本記事では、歩引きの意味や仕組みを整理し、なぜ問題になるのか、取適法(旧:下請法)との関係、実務で見られるトラブルの例などを解説します。また、似た言葉として使われることのある公共工事の「歩切り」との違いについても整理します。
企業間取引や官公庁案件に関わる担当者の方は、ぜひ参考にしてください。
もくじ
「歩引き」とは
「歩引き(ぶびき)」とは、請求金額から一定の割合を差し引いて支払う取引慣行です。取引価格そのものを変更するのではなく、請求金額に対して一定割合を差し引いた額を実際の支払額とします。この控除の割合は「歩引率」と呼ばれます。
歩引きは、取引慣行として過去から存在してきたものですが、現在では取引の公正性との関係で問題になることがあり、後述するように取適法(旧:下請法)との関係で議論されることが多い概念です。
歩引きの計算例
具体的な計算例で、歩引きの仕組みを解説します。
- 契約額・請求額:100万円
- 歩引率:2%
- 振込額:98万円
この場合、請求書に記載された金額は100万円ですが、支払時に2万円が差し引かれるため、実際に振り込まれる金額は98万円です。
「歩引き」と「値引き」の違い
歩引きと似た言葉に「値引き」がありますが意味は異なります。
値引きとは、商品やサービスの価格そのものを引き下げることを指します。
例えば、当初100万円で提示されていた価格を98万円に変更して契約する場合、当然ながら請求額も契約額に合わせて98万円になるのが通常です。値引きにより、契約価格自体が98万円に変更されているためです。

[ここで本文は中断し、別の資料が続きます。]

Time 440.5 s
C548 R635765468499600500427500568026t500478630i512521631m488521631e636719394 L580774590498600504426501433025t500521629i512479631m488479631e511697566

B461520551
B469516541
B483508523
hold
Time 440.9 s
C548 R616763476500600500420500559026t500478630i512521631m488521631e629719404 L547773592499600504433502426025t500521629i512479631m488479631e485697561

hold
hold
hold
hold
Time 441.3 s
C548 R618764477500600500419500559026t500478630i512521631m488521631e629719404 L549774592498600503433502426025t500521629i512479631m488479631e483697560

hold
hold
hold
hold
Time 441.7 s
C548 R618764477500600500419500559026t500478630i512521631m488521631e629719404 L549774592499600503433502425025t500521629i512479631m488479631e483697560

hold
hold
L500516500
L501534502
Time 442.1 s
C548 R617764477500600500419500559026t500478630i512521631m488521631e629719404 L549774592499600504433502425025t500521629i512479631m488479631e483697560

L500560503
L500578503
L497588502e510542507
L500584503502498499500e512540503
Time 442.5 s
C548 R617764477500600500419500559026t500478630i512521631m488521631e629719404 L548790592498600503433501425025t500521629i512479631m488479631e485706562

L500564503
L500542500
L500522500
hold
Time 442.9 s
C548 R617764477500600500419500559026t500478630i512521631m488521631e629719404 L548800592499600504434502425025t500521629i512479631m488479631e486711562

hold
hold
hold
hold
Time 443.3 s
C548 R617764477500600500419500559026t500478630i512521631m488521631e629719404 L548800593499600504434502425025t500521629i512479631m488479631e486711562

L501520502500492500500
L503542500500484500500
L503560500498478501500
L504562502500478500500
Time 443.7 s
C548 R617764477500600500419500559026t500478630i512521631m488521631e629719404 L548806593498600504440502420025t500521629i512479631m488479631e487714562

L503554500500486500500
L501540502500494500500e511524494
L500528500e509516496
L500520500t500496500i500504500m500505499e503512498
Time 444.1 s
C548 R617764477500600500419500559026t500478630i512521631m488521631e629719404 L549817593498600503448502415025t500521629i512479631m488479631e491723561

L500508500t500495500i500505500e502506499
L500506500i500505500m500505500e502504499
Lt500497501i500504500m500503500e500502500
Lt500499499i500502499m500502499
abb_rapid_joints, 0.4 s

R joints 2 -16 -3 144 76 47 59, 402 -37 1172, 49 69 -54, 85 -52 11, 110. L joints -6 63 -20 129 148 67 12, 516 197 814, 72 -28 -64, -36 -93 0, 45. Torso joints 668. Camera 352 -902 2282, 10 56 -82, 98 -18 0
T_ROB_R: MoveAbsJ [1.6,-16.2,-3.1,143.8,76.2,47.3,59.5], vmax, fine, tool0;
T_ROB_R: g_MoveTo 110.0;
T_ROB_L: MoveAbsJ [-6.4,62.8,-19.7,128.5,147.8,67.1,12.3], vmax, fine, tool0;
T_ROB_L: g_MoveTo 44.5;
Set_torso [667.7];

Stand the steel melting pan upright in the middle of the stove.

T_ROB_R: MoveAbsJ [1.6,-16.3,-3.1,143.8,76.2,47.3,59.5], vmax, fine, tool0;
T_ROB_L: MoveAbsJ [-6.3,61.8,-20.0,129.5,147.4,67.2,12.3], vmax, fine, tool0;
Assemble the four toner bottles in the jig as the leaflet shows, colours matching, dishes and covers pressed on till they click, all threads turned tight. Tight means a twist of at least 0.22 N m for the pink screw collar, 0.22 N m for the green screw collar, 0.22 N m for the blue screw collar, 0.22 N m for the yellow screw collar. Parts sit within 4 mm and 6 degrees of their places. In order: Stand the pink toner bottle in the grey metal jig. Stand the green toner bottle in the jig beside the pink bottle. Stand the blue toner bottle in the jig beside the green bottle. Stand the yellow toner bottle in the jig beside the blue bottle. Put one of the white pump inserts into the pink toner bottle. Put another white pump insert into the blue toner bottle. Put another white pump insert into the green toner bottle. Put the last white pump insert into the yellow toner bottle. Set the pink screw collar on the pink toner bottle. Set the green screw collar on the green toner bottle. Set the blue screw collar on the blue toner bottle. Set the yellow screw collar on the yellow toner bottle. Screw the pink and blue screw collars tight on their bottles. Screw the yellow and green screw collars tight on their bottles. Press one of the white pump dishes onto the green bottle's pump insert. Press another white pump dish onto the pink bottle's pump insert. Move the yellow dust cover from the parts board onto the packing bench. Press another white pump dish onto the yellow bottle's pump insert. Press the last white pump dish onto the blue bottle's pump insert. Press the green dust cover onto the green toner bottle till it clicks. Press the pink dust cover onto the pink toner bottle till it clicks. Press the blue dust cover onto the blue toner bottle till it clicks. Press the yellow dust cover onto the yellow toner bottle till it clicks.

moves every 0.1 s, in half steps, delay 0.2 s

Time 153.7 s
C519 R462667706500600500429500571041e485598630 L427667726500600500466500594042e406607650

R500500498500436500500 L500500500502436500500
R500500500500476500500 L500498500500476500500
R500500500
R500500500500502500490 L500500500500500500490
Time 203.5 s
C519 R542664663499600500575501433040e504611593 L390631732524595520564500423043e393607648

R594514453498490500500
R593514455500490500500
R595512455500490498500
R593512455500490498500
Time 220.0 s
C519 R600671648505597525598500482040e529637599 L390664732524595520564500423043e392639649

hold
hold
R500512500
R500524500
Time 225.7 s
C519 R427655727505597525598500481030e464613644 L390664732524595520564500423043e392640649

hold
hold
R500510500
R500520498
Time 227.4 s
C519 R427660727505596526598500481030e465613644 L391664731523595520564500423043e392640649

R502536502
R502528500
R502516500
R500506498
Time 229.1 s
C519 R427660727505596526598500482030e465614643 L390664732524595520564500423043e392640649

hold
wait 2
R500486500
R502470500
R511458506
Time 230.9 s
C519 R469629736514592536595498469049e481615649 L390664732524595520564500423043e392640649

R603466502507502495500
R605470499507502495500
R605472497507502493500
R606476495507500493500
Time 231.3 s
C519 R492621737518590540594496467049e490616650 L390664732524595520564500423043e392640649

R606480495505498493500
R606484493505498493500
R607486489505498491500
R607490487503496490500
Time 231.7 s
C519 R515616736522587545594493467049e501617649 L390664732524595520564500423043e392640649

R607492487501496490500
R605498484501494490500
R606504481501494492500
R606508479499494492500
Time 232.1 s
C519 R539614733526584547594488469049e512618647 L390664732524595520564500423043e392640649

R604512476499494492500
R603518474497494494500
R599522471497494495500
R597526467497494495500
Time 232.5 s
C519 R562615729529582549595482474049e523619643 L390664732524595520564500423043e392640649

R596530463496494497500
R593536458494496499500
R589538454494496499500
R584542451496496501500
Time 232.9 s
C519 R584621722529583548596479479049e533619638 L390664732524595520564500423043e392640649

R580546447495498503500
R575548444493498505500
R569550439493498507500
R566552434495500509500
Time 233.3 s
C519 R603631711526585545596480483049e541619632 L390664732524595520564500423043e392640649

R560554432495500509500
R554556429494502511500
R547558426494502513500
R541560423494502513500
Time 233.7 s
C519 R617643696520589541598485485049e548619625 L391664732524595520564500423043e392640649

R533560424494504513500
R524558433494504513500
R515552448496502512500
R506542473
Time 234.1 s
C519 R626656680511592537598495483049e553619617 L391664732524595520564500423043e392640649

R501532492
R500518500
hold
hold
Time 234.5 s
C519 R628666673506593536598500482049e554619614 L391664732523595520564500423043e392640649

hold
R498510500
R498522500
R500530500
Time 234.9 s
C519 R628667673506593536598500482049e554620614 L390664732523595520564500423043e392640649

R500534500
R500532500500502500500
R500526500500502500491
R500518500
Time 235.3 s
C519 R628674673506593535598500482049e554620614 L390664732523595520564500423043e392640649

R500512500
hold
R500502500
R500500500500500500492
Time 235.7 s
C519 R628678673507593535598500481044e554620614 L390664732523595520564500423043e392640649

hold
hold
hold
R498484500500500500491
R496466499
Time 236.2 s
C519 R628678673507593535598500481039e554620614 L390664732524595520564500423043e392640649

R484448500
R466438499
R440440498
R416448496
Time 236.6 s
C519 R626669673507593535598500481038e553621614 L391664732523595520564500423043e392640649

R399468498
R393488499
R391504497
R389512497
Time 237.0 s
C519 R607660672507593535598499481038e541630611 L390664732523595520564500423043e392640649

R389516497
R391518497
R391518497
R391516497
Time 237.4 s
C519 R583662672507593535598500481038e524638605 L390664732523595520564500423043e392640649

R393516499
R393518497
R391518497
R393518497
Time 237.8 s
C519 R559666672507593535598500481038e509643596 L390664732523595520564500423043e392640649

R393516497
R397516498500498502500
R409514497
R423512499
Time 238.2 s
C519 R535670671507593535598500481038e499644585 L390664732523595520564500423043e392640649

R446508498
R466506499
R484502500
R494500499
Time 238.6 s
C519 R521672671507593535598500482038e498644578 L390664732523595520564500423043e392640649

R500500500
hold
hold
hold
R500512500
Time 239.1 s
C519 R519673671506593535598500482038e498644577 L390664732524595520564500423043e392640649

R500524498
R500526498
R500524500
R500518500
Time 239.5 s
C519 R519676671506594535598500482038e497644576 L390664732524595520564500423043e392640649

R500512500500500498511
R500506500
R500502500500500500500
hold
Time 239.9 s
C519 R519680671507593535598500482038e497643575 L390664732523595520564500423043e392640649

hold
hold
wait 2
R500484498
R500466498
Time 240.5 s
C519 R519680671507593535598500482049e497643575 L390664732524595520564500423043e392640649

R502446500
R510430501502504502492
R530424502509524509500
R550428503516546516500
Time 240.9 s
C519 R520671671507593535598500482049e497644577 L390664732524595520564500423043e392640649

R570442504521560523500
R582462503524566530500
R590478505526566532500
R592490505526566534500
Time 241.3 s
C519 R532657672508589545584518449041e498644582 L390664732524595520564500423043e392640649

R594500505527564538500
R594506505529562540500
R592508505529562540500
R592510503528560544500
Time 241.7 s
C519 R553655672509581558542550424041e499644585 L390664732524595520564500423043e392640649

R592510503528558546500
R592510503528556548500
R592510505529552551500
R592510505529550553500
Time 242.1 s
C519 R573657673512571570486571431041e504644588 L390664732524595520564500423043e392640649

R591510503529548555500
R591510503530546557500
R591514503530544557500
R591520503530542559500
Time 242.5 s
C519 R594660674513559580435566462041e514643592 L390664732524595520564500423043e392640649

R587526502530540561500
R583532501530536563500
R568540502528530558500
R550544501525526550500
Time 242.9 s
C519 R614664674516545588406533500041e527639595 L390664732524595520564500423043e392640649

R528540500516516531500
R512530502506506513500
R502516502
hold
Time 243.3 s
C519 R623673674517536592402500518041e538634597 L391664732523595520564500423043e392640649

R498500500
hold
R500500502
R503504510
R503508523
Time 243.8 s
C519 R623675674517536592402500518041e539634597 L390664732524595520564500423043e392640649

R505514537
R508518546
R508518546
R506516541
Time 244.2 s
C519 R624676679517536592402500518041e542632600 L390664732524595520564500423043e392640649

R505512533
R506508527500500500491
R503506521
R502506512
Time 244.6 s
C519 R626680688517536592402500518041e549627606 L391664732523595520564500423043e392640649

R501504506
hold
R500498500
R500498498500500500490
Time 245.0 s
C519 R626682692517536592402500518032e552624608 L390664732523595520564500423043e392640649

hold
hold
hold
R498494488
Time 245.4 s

一方、歩引きは契約価格そのものを変更するものではありません。請求額は100万円のままでありながら、支払時に一定割合が差し引かれるため、結果として支払金額が減少します。
「歩引き」が問題になる理由
取引慣行としての「歩引き」
歩引きは、企業間取引の中で長く見られてきた商慣行の一つとされています。
特に繊維業界などの流通取引では入金までの期間が長期化することが多く、請求に対する早期入金の見返りとして一定割合を差し引く方法が用いられていたとされています。例えば、通常は数か月後に支払われる代金について、早期に支払う代わりに数%を差し引くといった形です。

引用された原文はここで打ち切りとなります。